Таких ящиков, выкрашенных в жёлтый и пронумерованных, в подвале «Изиды» было много. В них хранились наиболее загадочные артефакты – Максим называл их зацепками, которые его отец, Шустов-старший, и другие основатели «Изиды» не успели изучить или отложили до лучших времён. Лучшие времена для них не наступили. Из пятерых основателей погибли четверо. Последним в перуанских джунглях погиб сам Шустов. Его измученное многолетними лишениями тело было погребено под скальными обломками.
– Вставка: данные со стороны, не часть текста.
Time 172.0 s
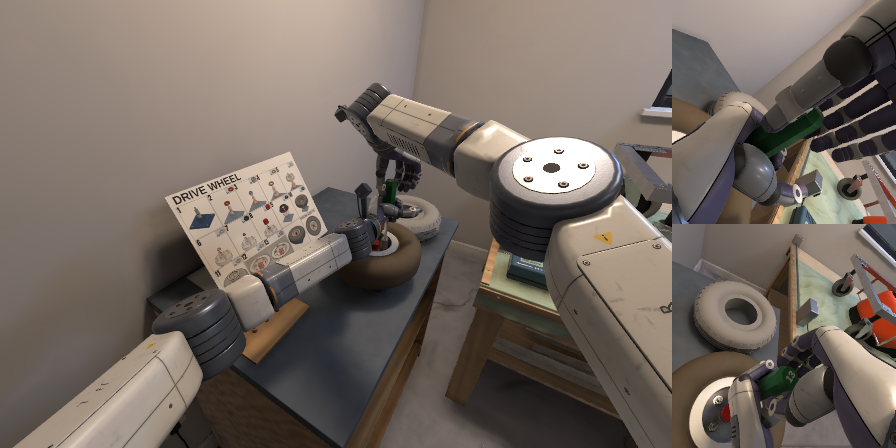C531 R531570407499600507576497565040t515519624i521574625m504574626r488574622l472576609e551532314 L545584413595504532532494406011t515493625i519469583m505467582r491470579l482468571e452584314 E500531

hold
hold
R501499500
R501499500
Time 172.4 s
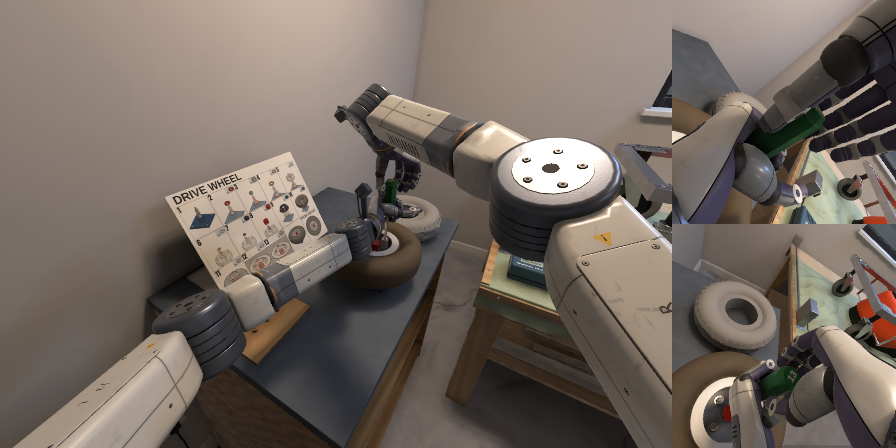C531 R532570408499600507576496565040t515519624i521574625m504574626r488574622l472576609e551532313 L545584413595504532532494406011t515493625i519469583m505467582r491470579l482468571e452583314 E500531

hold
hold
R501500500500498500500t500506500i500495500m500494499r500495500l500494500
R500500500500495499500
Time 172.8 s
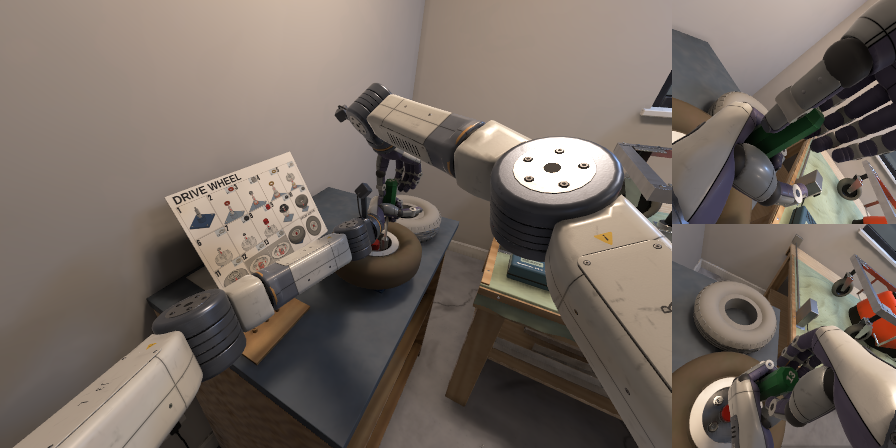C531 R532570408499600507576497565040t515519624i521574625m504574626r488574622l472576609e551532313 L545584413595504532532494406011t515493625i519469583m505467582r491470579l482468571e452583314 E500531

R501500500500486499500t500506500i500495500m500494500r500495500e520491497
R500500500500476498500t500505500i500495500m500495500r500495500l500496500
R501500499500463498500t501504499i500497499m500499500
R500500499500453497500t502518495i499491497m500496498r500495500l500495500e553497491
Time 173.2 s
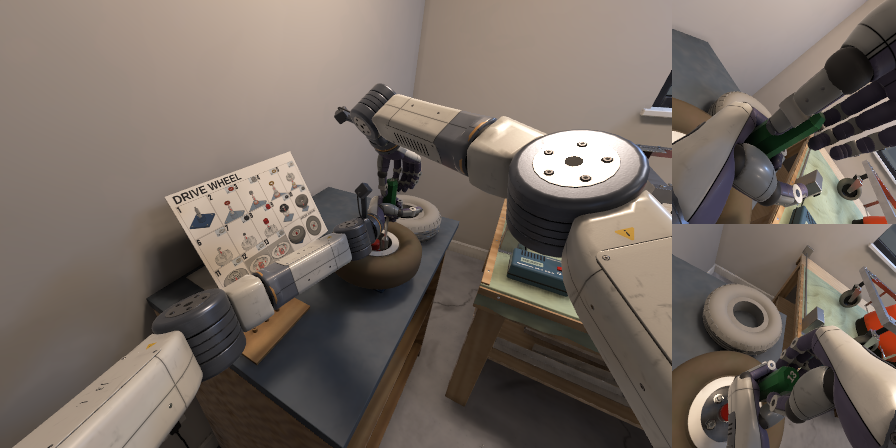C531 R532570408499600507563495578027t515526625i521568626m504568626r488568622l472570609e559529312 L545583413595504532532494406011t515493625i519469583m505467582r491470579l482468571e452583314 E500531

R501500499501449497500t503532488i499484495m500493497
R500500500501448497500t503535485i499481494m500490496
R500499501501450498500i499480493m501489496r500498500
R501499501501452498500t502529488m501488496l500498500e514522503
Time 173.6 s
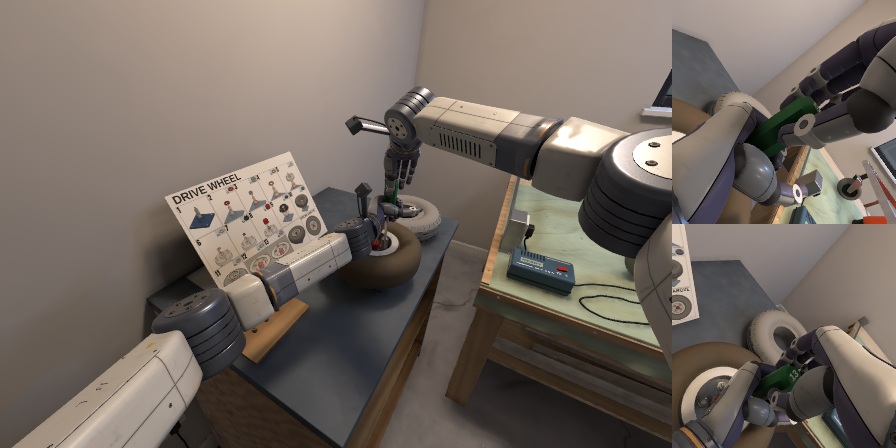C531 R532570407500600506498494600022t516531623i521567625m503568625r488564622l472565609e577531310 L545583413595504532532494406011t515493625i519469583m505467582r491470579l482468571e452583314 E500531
В живых остался лишь Покачалов, сейчас сидевший наверху, в торговом зале, и занимавшийся покупателями, – он располнел больше обычного, продолжал обливаться по?том в духоте натопленного помещения и неустанно тёр платком влажную лысину.
«Изида», основанная в девяносто восьмом году, изначально работала по заказам аукционных домов: искала утерянные предметы искусства, изучала их, готовила к последующей продаже или помогала им навсегда укрыться в домах частных коллекционеров. Шустовстарший и его друзья, все – выпускники Строгановки, отправлялись в затяжные экспедиции, не страшась ни пустынь, ни сельвы, но десять лет назад, после первых смертей и череды неудачных сделок, «Изида» превратилась в обычный антикварный магазин, спрятанный в одном из переулков Нового Арбата. О новых расследованиях Покачалов не помышлял, пока в стенах магазина не появился Максим.
Шустов-младший добрался до подвальных помещений с архивами и месяцами пропадал в главном из них – в жёлтой комнате, где сегодня его и застал Дима. Жёлтой её назвали из-за цвета ящиков с артефактами. Цвет стен, едва проглядывавших за переполненными стеллажами слева и справа, определить было трудно.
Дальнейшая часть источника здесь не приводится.